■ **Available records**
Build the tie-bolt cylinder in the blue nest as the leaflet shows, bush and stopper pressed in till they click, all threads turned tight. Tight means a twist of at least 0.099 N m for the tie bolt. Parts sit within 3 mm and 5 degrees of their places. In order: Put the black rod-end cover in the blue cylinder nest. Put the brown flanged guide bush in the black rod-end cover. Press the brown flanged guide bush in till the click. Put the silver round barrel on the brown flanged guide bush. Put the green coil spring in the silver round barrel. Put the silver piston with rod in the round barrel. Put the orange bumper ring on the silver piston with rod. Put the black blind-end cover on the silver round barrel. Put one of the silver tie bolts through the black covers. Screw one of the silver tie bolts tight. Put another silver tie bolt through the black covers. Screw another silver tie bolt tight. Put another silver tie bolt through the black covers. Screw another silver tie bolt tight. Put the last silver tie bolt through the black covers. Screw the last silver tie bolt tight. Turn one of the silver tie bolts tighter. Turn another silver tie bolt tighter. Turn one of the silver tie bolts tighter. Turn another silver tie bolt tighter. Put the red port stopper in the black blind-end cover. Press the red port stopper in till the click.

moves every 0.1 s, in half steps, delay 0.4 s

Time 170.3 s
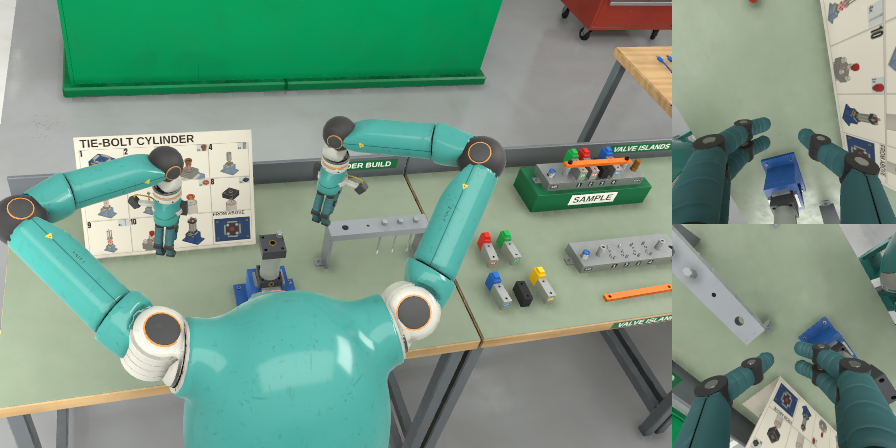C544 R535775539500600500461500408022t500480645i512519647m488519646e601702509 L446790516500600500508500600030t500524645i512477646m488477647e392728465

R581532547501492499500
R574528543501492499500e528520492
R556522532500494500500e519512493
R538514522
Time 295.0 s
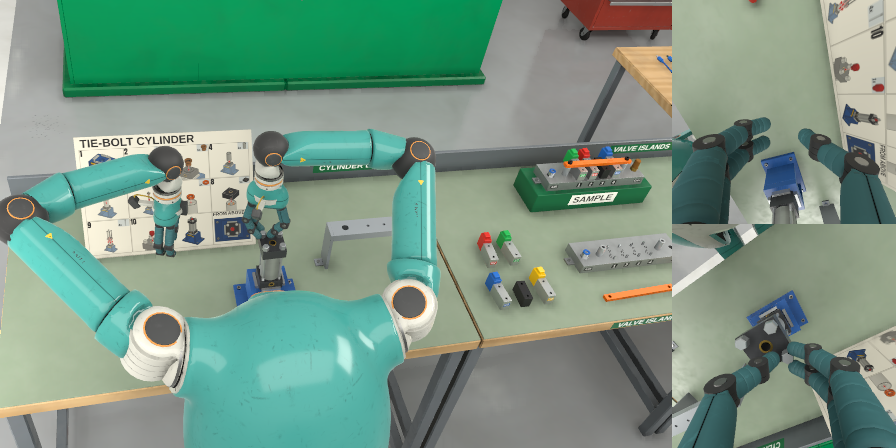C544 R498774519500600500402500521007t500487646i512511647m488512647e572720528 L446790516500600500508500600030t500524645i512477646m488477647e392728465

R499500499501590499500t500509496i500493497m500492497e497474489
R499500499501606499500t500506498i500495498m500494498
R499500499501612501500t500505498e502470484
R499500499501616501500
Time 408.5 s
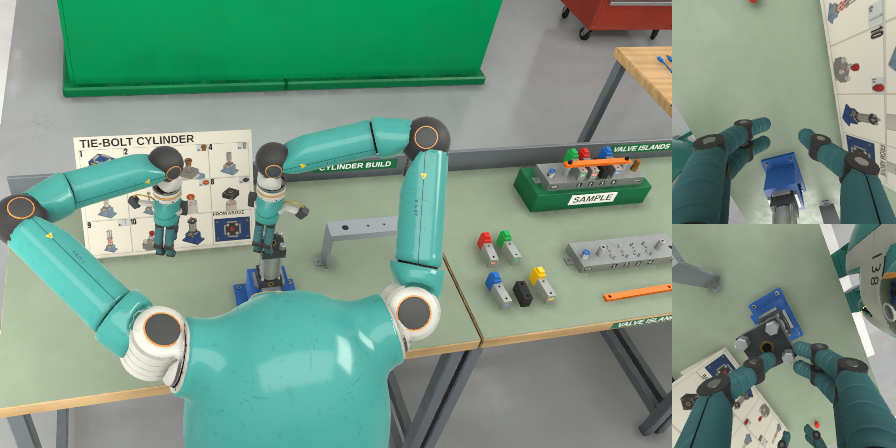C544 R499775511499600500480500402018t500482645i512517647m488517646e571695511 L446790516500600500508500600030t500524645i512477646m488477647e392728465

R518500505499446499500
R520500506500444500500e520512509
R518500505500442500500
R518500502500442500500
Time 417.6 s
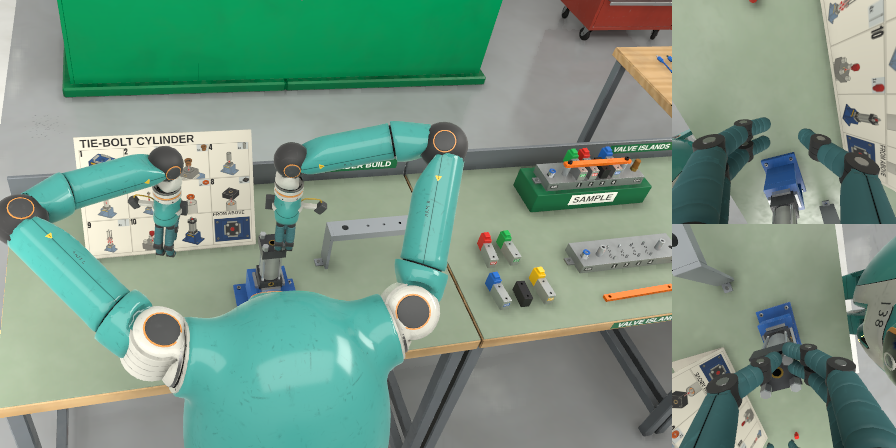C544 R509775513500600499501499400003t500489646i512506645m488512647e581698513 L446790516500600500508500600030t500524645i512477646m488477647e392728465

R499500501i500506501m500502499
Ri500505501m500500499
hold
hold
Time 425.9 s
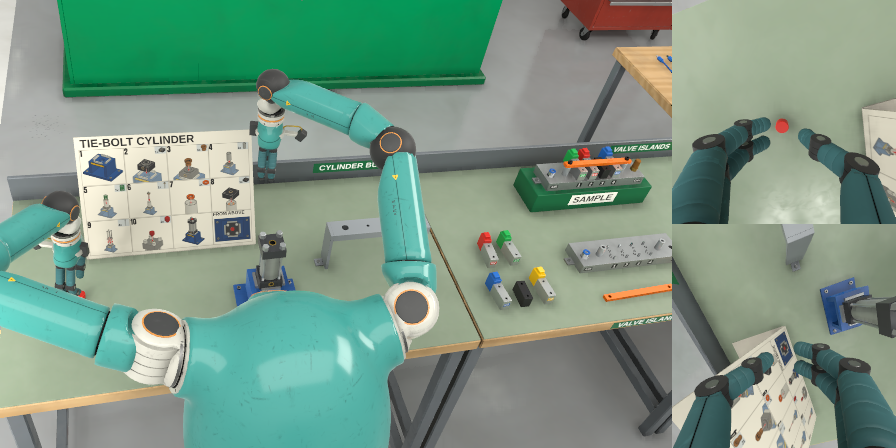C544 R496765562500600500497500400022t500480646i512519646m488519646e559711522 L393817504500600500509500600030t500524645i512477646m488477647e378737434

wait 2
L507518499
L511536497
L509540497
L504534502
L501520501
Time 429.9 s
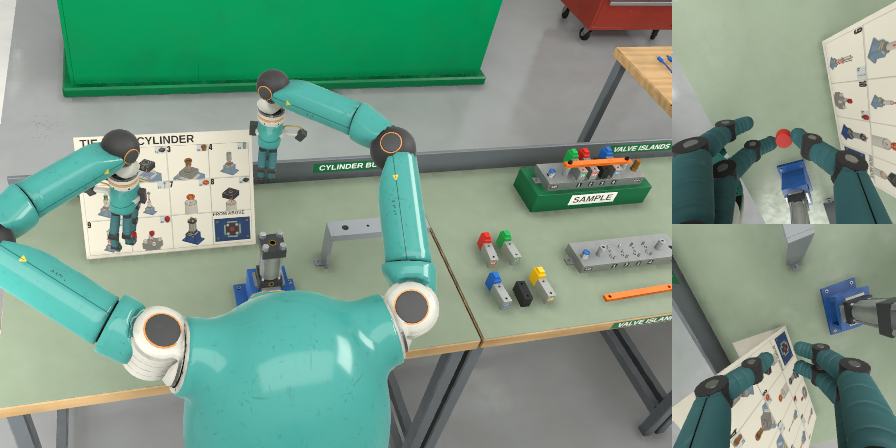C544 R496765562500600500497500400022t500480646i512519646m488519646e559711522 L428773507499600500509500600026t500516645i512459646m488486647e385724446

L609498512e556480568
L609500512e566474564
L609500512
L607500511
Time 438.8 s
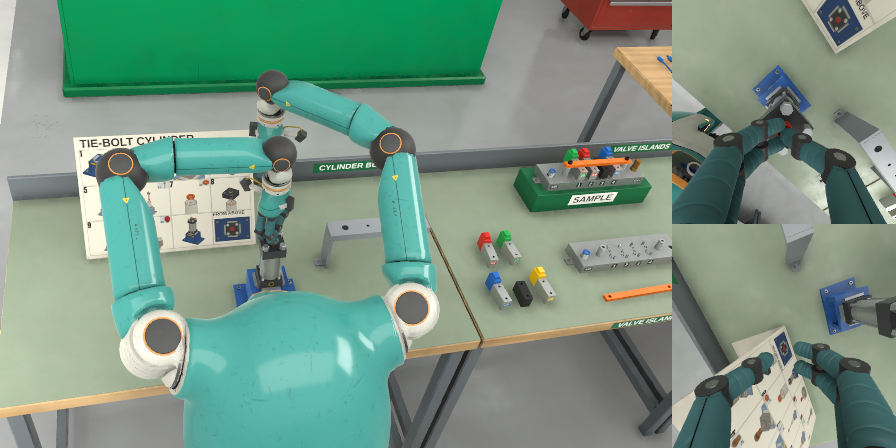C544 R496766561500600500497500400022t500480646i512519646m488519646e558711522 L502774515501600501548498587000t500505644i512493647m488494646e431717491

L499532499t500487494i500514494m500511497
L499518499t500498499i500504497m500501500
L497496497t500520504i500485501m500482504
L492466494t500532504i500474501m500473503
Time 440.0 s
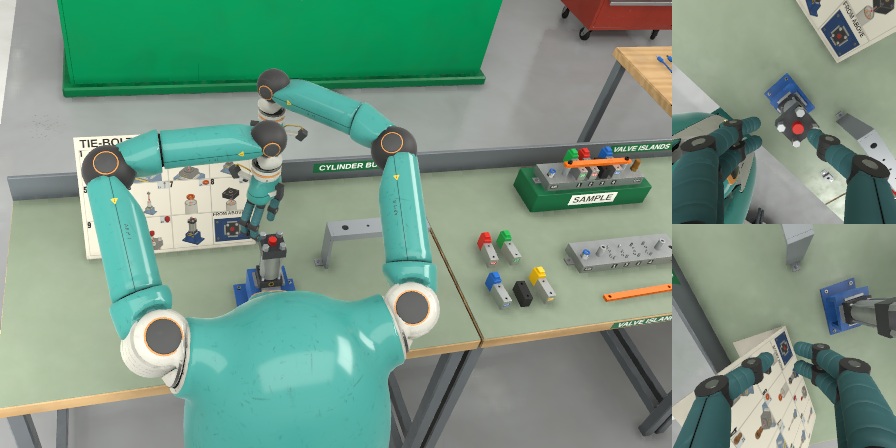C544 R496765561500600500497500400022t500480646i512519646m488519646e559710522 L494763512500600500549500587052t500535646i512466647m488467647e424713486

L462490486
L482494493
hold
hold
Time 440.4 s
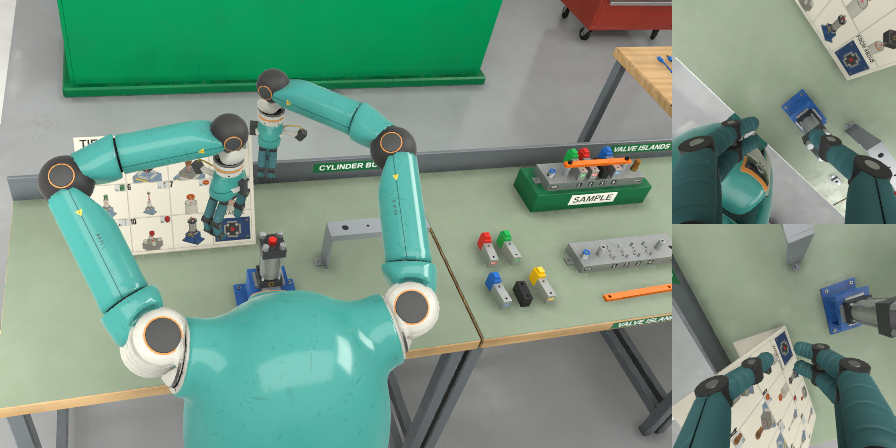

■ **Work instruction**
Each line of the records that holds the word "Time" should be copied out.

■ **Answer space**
Time 170.3 s
Time 295.0 s
Time 408.5 s
Time 417.6 s
Time 425.9 s
Time 429.9 s
Time 438.8 s
Time 440.0 s
Time 440.4 s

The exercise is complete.